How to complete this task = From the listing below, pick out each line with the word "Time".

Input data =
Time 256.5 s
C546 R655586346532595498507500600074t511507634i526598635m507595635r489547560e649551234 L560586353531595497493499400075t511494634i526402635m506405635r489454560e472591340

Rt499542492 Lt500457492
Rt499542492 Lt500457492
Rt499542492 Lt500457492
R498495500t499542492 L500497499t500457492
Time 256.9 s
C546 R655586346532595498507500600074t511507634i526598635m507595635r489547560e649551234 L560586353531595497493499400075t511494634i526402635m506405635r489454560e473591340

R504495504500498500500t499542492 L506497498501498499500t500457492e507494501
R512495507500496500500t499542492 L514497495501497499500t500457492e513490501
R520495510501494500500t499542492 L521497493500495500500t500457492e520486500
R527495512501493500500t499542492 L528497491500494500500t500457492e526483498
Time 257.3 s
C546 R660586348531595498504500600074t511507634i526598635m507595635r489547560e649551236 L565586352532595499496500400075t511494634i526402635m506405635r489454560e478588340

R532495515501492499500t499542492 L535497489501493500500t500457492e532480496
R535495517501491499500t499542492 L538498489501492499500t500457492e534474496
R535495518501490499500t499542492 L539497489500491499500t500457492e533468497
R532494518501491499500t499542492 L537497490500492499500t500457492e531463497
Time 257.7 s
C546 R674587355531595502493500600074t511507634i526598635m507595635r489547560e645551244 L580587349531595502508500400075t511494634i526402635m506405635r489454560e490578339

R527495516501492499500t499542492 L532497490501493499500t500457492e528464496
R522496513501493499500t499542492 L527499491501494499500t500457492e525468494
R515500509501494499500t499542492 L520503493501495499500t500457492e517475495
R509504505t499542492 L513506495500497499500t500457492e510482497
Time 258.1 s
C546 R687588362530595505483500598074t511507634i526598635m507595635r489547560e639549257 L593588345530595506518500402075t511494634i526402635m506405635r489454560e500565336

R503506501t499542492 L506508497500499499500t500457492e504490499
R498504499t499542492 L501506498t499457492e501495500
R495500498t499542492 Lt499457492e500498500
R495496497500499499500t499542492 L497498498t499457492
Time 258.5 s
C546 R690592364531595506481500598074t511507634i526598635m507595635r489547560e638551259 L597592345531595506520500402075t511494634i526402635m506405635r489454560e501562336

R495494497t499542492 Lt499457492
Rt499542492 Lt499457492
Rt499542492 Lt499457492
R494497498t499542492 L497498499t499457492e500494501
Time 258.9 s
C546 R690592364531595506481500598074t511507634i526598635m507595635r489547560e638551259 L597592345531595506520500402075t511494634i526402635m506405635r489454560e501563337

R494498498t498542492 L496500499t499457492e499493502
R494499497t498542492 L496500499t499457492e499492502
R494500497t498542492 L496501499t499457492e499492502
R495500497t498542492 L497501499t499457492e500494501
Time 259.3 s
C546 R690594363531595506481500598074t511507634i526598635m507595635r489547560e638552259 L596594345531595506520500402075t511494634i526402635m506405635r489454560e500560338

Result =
Time 256.5 s
Time 256.9 s
Time 257.3 s
Time 257.7 s
Time 258.1 s
Time 258.5 s
Time 258.9 s
Time 259.3 s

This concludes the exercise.